"The View from the Ditch"
7/11/10 Texts: 2 Corinthians 5:4-19; Luke 10:25-37 
2 Corinthians 5:4-19
For while we are in this tent, we groan and are burdened, because we do not wish to be unclothed but to be clothed with our heavenly dwelling, so that what is mortal may be swallowed up by life. Now it is God who has made us for this very purpose and has given us the Spirit as a deposit, guaranteeing what is to come.
Therefore we are always confident and know that as long as we are at home in the body we are away from the Lord. We live by faith, not by sight. We are confident, I say, and would prefer to be away from the body and at home with the Lord. So we make it our goal to please him, whether we are at home in the body or away from it. For we must all appear before the judgment seat of Christ, that each one may receive what is due him for the things done while in the body, whether good or bad.
Since, then, we know what it is to fear the Lord, we try to persuade men. What we are is plain to God, and I hope it is also plain to your conscience. We are not trying to commend ourselves to you again, but are giving you an opportunity to take pride in us, so that you can answer those who take pride in what is seen rather than in what is in the heart. If we are out of our mind, it is for the sake of God; if we are in our right mind, it is for you. For Christ's love compels us, because we are convinced that one died for all, and therefore all died. And he died for all, that those who live should no longer live for themselves but for him who died for them and was raised again.
So from now on we regard no one from a worldly point of view. Though we once regarded Christ in this way, we do so no longer. Therefore, if anyone is in Christ, he is a new creation; the old has gone, the new has come! All this is from God, who reconciled us to himself through Christ and gave us the ministry of reconciliation: that God was reconciling the world to himself in Christ, not counting men's sins against them. And he has committed to us the message of reconciliation.
Luke 10:25-37
On one occasion an expert in the law stood up to test Jesus. "Teacher," he asked, "what must I do to inherit eternal life?"
"What is written in the Law?" he replied. "How do you read it?"
He answered: " 'Love the Lord your God with all your heart and with all your soul and with all your strength and with all your mind'; and, 'Love your neighbor as yourself.'"
"You have answered correctly," Jesus replied. "Do this and you will live."
But he wanted to justify himself, so he asked Jesus, "And who is my neighbor?"
In reply Jesus said: "A man was going down from Jerusalem to Jericho, when he fell into the hands of robbers.
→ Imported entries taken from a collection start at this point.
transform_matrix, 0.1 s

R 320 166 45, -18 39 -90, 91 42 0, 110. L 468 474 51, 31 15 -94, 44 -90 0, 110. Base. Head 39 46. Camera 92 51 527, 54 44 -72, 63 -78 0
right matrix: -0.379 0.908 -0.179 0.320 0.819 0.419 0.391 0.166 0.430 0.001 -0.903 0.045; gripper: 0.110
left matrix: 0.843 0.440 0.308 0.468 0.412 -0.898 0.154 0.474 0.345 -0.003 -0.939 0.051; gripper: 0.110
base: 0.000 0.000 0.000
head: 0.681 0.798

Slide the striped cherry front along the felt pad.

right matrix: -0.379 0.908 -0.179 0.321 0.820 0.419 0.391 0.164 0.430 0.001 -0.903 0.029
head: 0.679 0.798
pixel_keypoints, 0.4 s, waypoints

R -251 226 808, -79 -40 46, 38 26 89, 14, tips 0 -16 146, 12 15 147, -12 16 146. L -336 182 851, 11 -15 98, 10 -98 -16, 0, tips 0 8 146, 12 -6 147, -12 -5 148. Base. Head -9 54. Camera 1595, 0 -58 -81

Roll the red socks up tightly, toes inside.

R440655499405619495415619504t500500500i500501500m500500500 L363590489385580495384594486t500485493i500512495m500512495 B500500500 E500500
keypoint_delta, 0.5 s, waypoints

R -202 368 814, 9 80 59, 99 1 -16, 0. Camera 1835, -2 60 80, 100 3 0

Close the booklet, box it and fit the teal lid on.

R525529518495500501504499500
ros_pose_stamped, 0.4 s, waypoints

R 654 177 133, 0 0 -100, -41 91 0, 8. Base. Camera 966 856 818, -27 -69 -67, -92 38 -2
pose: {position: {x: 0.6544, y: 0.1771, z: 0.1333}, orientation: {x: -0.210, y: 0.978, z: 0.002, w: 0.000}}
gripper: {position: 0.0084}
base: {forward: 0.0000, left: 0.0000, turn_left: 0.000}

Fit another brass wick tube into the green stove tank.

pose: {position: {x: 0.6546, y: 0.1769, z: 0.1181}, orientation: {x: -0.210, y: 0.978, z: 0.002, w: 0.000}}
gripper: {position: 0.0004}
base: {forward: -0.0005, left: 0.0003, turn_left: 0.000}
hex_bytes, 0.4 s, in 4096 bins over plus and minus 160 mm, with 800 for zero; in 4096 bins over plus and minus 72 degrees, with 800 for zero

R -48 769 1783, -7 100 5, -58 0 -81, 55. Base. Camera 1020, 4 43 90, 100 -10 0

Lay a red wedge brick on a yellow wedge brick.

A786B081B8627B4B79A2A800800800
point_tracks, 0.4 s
They stripped him of his clothes, beat him and went away, leaving him half dead. A priest happened to be going down the same road, and when he saw the man, he passed by on the other side. So too, a Levite, when he came to the place and saw him, passed by on the other side. But a Samaritan, as he traveled, came where the man was; and when he saw him, he took pity on him. He went to him and bandaged his wounds, pouring on oil and wine. Then he put the man on his own donkey, took him to an inn and took care of him. The next day he took out two silver coins and gave them to the innkeeper. 'Look after him,' he said, 'and when I return, I will reimburse you for any extra expense you may have.'
"Which of these three do you think was a neighbor to the man who fell into the hands of robbers?"
The expert in the law replied, "The one who had mercy on him."
Jesus told him, "Go and do likewise."
At a time when more than half of all Americans surveyed have trouble identifying Genesis as the first Book of the Bible, the story we hear today walks in like an old friend - it’s one that just about everybody knows! In fact, polls indicate that half of all Americans, Christian and otherwise, are pretty confident they can accurately tell this tale of the helpful stranger. Small wonder, this: after all, this story has given its name to countless hospitals and hospices and community centers. Why some states even have special statutes designed to protect those who try to help injured motorists. Know what they call them? “Good Samaritan Laws!”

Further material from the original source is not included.